À l’invitation du Groupe libertaire d’Ivry,
Projection / Discussion : Le Front homosexuel d’action révolutionnaire

Dimanche 18 février 2024 à partir de 16 h 30
Entrée libre (accueil dès 15 h)
Librairie du Monde Libertaire (Publico), 145 rue Amelot, Paris 11
M° République / Oberkampf / Filles du Calvaire

Le F.H.A.R. (Carole Roussopoulos, 1971) documente la première manifestation de rue gay et lesbienne en France. S’inscrivant dans la contestation des années 1968, le F.H.A.R. marqua une nouvelle direction pour le militantisme homosexuel en France, en rupture avec les groupes moins virulents, voire conservateurs, prônant la discrétion et la « respectabilité ».

La manifestation du F.H.A.R. se déroule à l’intérieur de la manifestation syndicale du premier mai et dénonce les discriminations homophobes, scandant des slogans tels que : « Les pédés dans la rue », « Nous sommes tous un fléau social », « À bas les phallocrates ! » La caméra suit les manifestants, cadre les badauds, qui découvrent avec curiosité et étonnement le premier cortège de gays et lesbiennes défilant ouvertement.

Le film rapporte les interventions des militant‑es du F.H.A.R. à l’université de Vincennes. Quelques années avant la dépénalisation de l’homosexualité en France, dans cette réunion aux publics pluriels, tenue en mai – juin 1971, nous assistons à l’effervescence des débuts de ce mouvement qui apportera une visibilité importante aux luttes homosexuelles radicales. Bien que la parole circule davantage entre les hommes — ce qui amènera les femmes à quitter le groupe par la suite —, Carole Roussopoulos saisit, dans le brouhaha des discussions, le monologue d’une militante critiquant les oppressions d’une société hétéro‐normative et bourgeoise.

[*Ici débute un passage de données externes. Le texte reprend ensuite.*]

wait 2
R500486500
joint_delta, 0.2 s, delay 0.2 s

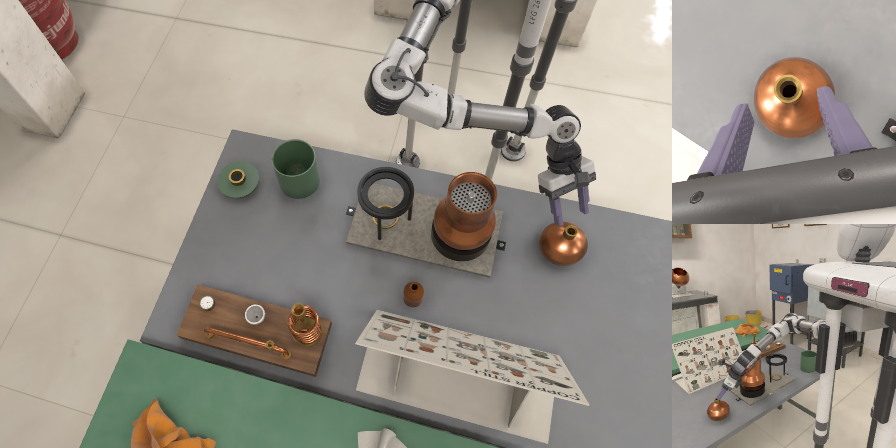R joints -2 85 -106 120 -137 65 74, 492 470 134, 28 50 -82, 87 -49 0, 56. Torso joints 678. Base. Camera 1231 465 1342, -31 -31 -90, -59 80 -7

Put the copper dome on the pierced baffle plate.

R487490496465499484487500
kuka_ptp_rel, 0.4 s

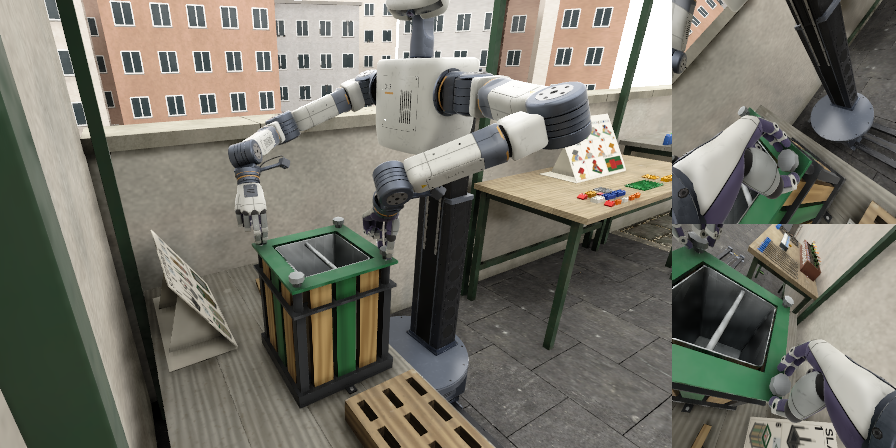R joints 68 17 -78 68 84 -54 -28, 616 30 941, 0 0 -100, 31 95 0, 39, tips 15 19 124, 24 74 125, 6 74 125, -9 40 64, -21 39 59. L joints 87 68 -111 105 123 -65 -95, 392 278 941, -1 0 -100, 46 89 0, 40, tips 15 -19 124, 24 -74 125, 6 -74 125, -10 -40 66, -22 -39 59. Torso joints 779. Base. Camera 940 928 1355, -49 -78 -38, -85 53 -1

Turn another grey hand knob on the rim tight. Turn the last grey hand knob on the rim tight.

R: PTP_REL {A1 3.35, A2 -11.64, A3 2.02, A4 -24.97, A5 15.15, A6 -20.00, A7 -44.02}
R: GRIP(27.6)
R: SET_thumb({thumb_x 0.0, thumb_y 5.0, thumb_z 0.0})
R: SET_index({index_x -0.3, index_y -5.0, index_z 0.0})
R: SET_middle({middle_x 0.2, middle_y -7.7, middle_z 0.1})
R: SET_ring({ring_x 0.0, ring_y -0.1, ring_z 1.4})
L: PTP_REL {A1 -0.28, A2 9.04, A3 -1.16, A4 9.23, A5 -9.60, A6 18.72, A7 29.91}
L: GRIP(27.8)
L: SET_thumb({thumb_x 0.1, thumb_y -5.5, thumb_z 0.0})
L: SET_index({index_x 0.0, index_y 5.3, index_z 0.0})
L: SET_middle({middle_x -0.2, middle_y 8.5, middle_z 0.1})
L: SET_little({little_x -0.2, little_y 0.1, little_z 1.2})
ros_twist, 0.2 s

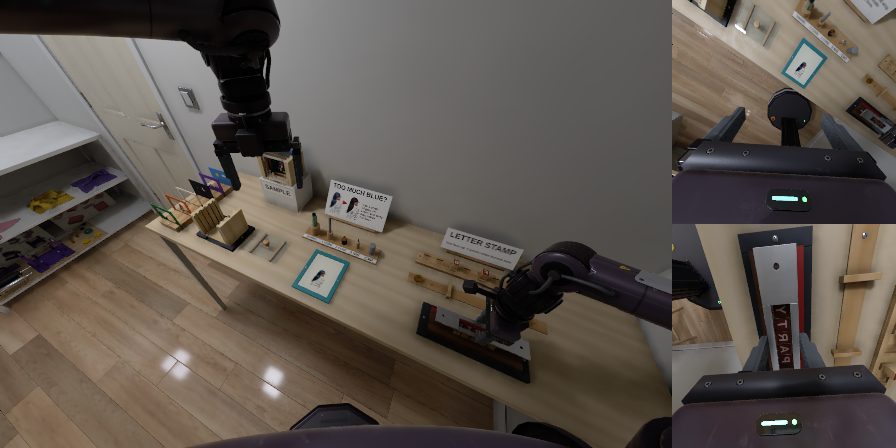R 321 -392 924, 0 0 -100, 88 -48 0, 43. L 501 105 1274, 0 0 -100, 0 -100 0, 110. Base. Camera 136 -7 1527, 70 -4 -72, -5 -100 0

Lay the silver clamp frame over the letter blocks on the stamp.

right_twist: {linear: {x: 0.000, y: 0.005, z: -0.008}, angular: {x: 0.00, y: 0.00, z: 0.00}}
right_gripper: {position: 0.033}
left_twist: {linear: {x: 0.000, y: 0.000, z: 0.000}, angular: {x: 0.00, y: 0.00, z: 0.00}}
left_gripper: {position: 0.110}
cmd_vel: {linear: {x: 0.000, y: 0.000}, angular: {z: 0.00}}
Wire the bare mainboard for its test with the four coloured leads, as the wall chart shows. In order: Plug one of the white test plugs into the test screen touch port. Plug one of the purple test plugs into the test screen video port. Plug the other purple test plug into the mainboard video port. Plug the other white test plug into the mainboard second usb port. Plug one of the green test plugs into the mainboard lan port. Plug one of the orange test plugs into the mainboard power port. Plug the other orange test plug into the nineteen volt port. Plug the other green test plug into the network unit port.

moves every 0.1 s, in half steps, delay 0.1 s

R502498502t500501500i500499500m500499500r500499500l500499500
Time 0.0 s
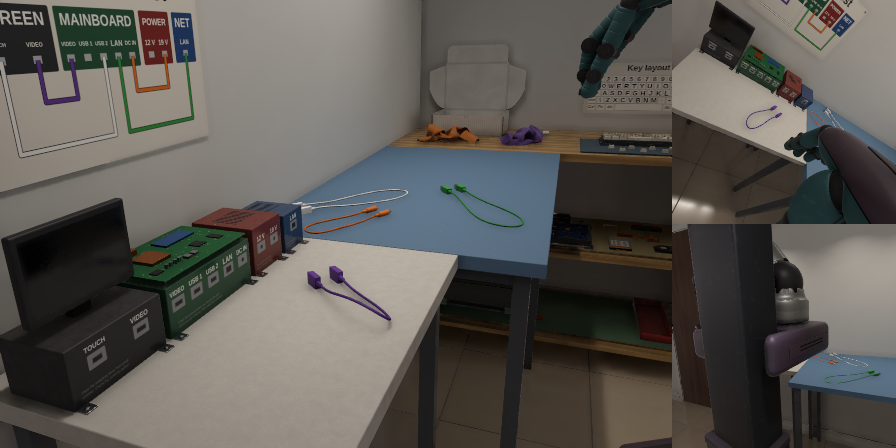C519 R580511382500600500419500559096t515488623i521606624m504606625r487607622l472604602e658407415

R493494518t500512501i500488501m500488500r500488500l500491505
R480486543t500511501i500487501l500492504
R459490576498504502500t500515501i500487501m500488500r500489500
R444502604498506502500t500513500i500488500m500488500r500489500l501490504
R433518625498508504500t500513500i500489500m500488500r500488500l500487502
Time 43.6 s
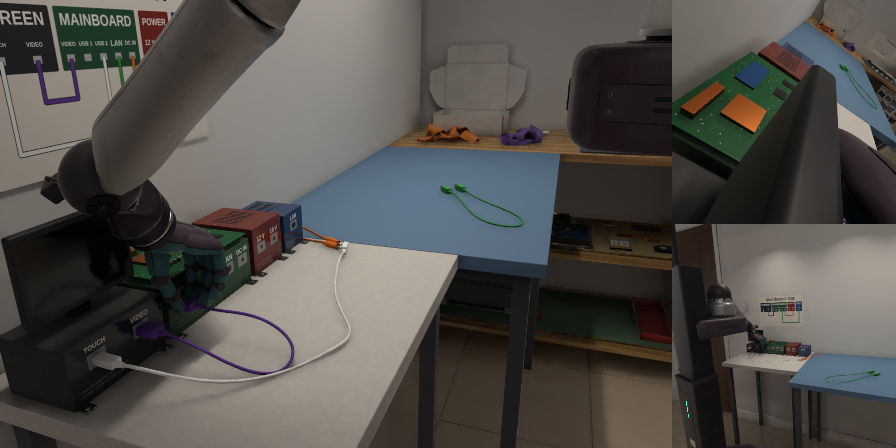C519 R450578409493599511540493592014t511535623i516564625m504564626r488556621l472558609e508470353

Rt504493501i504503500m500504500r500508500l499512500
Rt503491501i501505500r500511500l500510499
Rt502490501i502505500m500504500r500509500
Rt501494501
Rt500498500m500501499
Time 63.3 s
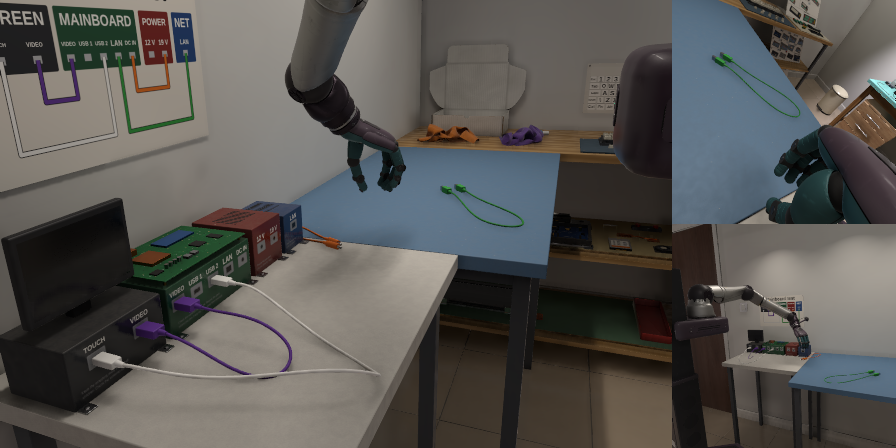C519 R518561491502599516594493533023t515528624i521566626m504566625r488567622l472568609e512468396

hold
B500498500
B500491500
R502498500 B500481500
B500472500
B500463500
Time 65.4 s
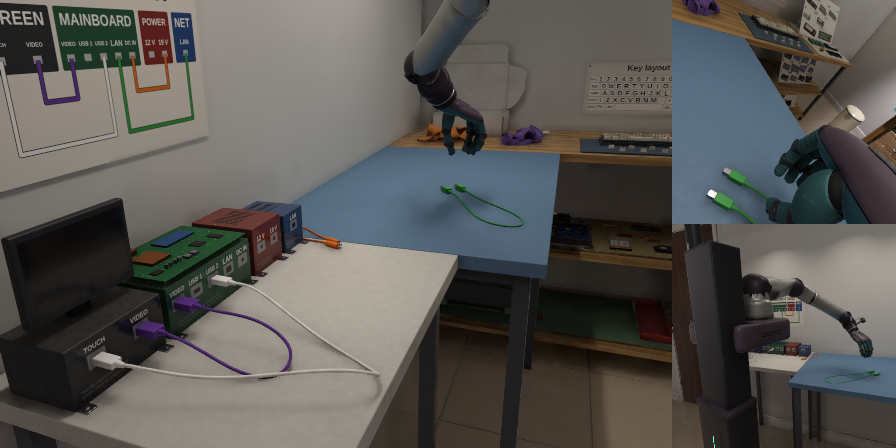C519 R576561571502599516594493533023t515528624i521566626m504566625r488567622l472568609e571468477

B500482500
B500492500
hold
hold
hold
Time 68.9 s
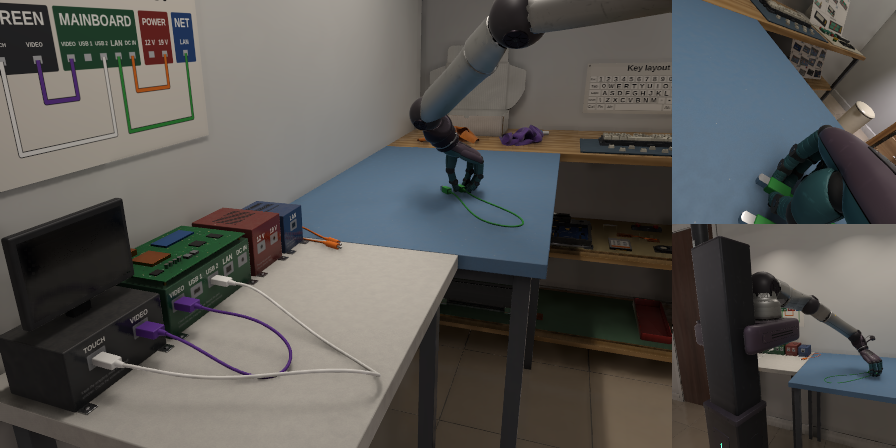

Dans son Rapport contre la normalité (publié en 1971), le F.H.A.R. invite à « arrêter de raser les murs ». Tribunes, témoignages, dessins y disent la rage contre la société, qui fait de l’homosexualité un « fléau social », contre les « docteurs en saloperies, psychiatres flics, psychanalystes racistes et autres chiens de garde », sans oublier la gauche (communiste, trotskiste, maoïste, etc.) et les militants « qui se croient normaux » et qui empêchent les homosexueles de s’exprimer : ceux qui (dans le meilleur des cas) font des luttes de libération homosexuelle une lutte secondaire par rapport à la lutte des classes, ou (au pire) cassent la gueule des homosexuels de leurs groupes ; avant de conclure : Quant à ceux qui continuent de prétendre parler et décider au nom et à la place de la classe ouvrière, qu’ils crèvent !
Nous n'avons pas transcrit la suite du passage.